Die Szenario-Beschreibungen, die wir der Einladung des VDMA entnommen haben, tragen spannende Titel und erzählen beachtenswerte Geschichten:

  • Sturm im Südchinesischen Meer

    Es gibt zwischen China, seinen asiatischen Nachbarn und auch mit der westlichen Welt zahlreiche Reibungspunkte; zuletzt waren Anti-Dumping-Verfahren und die Spannungen im Südchinesischen Meer in der Presse. Das Szenario geht davon aus, dass die Konflikte eskalieren und der Westen Sanktionen gegen China verhängt, die von China prompt mit Gegensanktionen bei wichtigen Rohstoffen und Exportgütern erwidert werden. Im Workshop werden, ausgehend von diesem Szenario, Konsequenzen und Handlungsoptionen für Unternehmen mit und ohne Investitionen in China erarbeitet.

  • Pulverfass China

    Nach außen gelingt es der chinesischen Regierung, ein relativ geschlossenes Bild vom inneren Zustand des Landes zu vermitteln. Aber es gibt teilweise erhebliche Spannungen. Insider berichten von 300 bis 500 Protestkundgebungen pro Tag mit verschiedensten Auslösern, z. B. Umweltverschmutzung, Enteignungen, politischer Machtmissbrauch, ethnische Spannungen. Das Szenario geht davon aus, dass solche Unruhen zu lokalen Destabilisierungen führen. Um Harmonie und Einheit im Land zu bewahren, verkündet die Zentralregierung eine drastische Reduktion der Einfuhren und Förderung der heimischen Wirtschaft. Im Workshop werden die Auswirkungen für lokal von Unruhen betroffene Unternehmen sowie die Auswirkungen auf Investitionen und Projekte deutscher Unternehmen vor Ort erarbeitet.

  • Euro-Ende über Nacht

    Griechenland hat gerade erst gezeigt, wie kritisch die Situation des Euro auch nach 5-jähriger Krise noch ist. Wahlen in südeuropäischen Staaten (z. B. Portugal im September und Spanien Ende 2015) können zu ähnlichen Ergebnissen wie in Griechenland führen. Die Stabilisierungsmaßnahmen in Italien und Frankreich zeigen bisher noch nicht die gewünschte Wirkung und mit Österreich ist inzwischen auch ein vermeintlich stabiles Euroland in eine prekäre Situation geraten. Im Workshop wird ein plötzlicher Zerfall des Euros durchgespielt. Welches sind die Folgen und was bedeutet es für die Unternehmen?

  • Explosion im Mittleren Osten

    Seit Jahrzehnten ist der Mittlere Osten ein Pulverfass. Bis heute sind Konflikte immer lokal begrenzt und die internationalen Auswirkungen überschaubar geblieben. Das Szenario geht davon aus, dass der seit Jahren im Untergrund schwelende Konflikt zwischen Iran und Saudi-Arabien militärisch eskaliert und die und die Anbindung der Arabischen Ölfelder über die Straße von Hormus gekappt wird. Eine damit einhergehende Destabilisierung Saudi-Arabiens hat auch Sperrung des Suezkanals zur Folge. Im Workshop werden die Auswirkungen eines stark gestiegenen Ölpreises und einer Sperrung des Suezkanals sowie das Wegbrechen der Absatzmärkte im Mittleren Osten diskutiert.
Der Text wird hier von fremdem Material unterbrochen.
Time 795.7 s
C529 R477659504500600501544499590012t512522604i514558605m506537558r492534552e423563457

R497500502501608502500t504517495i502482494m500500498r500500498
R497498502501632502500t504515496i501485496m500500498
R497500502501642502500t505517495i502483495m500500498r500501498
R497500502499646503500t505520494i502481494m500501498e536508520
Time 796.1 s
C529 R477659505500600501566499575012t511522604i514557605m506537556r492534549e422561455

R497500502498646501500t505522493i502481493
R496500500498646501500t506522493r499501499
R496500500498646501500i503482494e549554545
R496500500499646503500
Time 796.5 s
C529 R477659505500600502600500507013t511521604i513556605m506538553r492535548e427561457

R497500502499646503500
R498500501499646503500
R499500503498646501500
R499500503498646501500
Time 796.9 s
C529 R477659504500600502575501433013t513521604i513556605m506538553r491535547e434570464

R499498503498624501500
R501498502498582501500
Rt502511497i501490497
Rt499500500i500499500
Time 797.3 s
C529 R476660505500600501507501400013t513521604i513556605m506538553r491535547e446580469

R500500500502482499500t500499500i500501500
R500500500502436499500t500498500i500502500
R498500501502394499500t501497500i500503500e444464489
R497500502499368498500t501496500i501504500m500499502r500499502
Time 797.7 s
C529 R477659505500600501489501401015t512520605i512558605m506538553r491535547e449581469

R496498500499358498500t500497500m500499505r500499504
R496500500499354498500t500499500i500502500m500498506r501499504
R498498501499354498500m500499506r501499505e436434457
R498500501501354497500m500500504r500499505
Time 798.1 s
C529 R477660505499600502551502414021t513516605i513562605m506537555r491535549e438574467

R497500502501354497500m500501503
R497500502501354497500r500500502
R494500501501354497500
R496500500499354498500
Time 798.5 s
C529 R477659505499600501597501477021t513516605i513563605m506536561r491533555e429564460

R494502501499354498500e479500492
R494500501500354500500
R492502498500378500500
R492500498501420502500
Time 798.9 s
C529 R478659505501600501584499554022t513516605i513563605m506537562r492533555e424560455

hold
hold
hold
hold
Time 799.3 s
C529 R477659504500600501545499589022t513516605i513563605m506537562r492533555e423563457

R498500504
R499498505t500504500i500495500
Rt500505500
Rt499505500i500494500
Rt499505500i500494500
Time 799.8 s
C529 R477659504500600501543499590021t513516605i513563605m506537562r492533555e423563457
  • Brexit – Großbritannien verlässt die EU

    Voraussichtlich wird es 2016 zu einer Volksbefragung im Vereinigten Königreich über den Verbleib in der EU kommen. Der Ausgang ist offen, genauso wie die zeitliche, rechtliche und wirtschaftliche Umsetzung (freier Waren-, Dienstleistungs- und Kapitalverkehr, Niederlassungsfreiheit) des EU-Austritts und die Folgen für die Separationsbestrebungen auf der Britischen Insel und im übrigen Europa. Der Schwerpunkt des Workshops wird auf den Auswirkungen eines schnellen britischen EU-Austritts für deutsche Investitionen und Exportmöglichkeiten liegen.

In den Workshops beim VDMA wird herausgearbeitet,

  • welche Auswirkungen das Eintreten des jeweiligen Szenarios für Unternehmen (z. B. Auswirkungen auf Lieferfähigkeit, bestehende Verträge, Umsatz, Investitionssicherheit, Mitarbeiter und deren Sicherheit, Produktion, Absatzmarkt, Schutzrechte/IP) hat.
  • welche operativen und strategischen Maßnahmen ergriffen werden können, um diese Risiken abzuwenden bzw. die Folgen zu beherrschen.
  • wie die Portfolios mit den TOP-Maßnahmen aussehen.

 
Die Veranstaltung ist exklusiv für Mitglieder des VDMA.

Wir von der Advanced Foresight Group sind mehr als gespannt auf die Rückmeldungen und Ergebnisse!